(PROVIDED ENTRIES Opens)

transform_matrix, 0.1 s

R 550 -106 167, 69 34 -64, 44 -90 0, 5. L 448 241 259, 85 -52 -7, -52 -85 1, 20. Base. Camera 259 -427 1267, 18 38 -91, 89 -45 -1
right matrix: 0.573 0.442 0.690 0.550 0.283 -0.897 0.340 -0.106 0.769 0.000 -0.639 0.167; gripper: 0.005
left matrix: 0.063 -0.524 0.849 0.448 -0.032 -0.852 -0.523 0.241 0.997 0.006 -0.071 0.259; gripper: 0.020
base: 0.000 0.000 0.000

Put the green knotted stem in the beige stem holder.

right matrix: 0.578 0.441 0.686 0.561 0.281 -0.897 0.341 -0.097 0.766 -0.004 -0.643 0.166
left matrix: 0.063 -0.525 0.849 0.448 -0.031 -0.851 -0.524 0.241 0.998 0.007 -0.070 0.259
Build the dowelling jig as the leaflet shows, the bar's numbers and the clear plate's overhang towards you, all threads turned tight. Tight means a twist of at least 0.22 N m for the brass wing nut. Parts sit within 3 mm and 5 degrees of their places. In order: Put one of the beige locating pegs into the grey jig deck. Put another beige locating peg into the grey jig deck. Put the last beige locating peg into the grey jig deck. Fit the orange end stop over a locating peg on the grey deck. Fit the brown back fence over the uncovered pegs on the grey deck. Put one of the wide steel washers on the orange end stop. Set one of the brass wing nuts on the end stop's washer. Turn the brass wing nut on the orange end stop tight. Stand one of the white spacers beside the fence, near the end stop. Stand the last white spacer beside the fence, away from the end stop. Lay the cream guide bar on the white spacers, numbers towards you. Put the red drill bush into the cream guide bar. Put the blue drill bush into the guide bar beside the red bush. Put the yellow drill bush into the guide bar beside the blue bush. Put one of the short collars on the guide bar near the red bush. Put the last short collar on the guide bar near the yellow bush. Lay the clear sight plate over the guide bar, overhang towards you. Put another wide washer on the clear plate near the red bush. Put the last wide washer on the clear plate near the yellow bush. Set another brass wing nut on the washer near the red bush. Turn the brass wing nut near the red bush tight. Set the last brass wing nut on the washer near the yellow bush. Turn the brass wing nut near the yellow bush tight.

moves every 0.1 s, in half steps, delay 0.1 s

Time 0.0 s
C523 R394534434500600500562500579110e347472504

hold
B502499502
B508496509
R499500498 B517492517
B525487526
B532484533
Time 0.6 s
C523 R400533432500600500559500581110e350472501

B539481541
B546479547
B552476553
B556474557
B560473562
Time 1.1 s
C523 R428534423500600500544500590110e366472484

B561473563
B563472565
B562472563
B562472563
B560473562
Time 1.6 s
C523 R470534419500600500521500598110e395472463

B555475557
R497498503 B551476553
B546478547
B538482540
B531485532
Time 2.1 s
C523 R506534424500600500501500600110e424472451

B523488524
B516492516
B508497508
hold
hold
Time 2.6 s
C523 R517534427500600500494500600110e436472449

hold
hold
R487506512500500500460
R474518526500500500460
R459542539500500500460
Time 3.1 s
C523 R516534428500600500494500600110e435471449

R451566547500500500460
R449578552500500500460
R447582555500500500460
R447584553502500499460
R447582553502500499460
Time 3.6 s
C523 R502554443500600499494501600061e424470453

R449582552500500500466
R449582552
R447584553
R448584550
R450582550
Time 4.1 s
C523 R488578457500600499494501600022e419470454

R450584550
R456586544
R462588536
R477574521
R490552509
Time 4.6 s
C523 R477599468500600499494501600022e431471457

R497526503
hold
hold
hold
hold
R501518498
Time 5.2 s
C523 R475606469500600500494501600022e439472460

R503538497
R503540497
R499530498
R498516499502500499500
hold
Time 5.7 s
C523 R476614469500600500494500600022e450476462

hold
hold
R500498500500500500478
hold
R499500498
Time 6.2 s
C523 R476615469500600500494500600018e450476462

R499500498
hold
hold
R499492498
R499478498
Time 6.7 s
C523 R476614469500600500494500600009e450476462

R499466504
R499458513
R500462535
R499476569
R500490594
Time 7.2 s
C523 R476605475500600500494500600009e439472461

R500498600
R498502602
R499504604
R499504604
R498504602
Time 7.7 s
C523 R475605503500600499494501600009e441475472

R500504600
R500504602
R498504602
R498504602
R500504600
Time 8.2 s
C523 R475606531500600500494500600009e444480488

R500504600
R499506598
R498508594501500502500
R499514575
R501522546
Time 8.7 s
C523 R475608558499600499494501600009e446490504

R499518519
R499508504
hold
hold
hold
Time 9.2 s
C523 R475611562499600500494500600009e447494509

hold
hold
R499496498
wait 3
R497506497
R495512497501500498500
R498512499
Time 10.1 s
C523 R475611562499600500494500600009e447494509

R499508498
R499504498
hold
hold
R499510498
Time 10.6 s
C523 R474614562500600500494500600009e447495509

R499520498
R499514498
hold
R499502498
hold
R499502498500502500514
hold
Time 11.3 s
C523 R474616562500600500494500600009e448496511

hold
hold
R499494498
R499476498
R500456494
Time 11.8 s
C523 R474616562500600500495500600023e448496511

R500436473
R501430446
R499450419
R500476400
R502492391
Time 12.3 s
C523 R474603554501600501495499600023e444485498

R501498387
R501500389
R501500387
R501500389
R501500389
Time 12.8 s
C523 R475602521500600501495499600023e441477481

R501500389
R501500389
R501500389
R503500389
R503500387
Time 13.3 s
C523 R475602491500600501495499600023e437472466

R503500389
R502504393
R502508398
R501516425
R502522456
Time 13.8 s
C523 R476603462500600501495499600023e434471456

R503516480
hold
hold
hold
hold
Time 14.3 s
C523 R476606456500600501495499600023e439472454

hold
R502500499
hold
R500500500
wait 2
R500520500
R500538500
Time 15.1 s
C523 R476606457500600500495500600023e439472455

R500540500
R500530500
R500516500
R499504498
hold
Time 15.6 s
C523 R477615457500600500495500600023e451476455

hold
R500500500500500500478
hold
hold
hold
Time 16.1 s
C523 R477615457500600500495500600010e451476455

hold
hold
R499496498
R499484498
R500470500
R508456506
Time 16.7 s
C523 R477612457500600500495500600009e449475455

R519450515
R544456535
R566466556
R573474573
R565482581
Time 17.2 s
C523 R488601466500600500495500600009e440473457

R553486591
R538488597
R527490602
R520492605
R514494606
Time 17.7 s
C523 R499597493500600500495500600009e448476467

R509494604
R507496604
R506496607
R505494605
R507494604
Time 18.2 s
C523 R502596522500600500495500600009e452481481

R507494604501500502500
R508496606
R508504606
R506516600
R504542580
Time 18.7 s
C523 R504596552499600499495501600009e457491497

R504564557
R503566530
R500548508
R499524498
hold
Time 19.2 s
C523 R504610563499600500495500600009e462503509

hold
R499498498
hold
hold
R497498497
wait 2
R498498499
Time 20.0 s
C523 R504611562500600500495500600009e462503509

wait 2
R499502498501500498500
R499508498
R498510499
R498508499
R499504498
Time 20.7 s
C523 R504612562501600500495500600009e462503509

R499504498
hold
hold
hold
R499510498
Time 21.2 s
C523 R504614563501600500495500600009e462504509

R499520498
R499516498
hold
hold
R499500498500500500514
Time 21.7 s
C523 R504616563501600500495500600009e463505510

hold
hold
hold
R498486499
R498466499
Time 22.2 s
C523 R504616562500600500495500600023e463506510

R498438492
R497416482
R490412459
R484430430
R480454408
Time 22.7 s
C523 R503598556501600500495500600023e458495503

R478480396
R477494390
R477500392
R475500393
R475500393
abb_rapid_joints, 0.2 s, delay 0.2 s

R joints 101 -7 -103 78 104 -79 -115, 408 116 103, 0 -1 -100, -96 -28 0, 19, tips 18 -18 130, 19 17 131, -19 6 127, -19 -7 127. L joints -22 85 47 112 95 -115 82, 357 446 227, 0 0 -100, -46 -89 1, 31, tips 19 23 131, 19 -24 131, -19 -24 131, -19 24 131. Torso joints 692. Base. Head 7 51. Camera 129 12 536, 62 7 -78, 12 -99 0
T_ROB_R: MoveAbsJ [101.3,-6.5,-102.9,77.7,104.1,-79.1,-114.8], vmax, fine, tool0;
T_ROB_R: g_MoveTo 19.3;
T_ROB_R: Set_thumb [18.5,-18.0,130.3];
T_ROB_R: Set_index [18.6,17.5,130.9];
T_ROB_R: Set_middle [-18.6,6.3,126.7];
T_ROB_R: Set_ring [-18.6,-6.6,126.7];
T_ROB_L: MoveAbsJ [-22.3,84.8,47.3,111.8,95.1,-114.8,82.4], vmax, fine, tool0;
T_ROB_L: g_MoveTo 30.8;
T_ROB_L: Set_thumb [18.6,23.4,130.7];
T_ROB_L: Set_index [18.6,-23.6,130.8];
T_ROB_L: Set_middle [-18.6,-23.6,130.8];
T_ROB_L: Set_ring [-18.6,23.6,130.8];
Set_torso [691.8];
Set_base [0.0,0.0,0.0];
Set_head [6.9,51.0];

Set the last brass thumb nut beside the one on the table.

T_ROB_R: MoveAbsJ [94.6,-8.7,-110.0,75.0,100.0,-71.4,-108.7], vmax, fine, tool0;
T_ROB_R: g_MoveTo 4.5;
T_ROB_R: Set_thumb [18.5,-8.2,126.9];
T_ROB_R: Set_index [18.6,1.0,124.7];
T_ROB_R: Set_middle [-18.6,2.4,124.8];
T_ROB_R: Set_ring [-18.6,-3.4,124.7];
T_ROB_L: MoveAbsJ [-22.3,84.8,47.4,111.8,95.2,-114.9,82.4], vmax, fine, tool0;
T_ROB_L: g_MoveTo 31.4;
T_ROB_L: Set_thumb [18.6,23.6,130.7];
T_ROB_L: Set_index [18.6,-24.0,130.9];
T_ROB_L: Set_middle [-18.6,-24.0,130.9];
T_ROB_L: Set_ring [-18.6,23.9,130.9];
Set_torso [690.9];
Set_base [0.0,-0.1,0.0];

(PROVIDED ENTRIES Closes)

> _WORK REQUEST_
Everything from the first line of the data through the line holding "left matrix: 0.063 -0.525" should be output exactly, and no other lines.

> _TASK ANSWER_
transform_matrix, 0.1 s

R 550 -106 167, 69 34 -64, 44 -90 0, 5. L 448 241 259, 85 -52 -7, -52 -85 1, 20. Base. Camera 259 -427 1267, 18 38 -91, 89 -45 -1
right matrix: 0.573 0.442 0.690 0.550 0.283 -0.897 0.340 -0.106 0.769 0.000 -0.639 0.167; gripper: 0.005
left matrix: 0.063 -0.524 0.849 0.448 -0.032 -0.852 -0.523 0.241 0.997 0.006 -0.071 0.259; gripper: 0.020
base: 0.000 0.000 0.000

Put the green knotted stem in the beige stem holder.

right matrix: 0.578 0.441 0.686 0.561 0.281 -0.897 0.341 -0.097 0.766 -0.004 -0.643 0.166
left matrix: 0.063 -0.525 0.849 0.448 -0.031 -0.851 -0.524 0.241 0.998 0.007 -0.070 0.259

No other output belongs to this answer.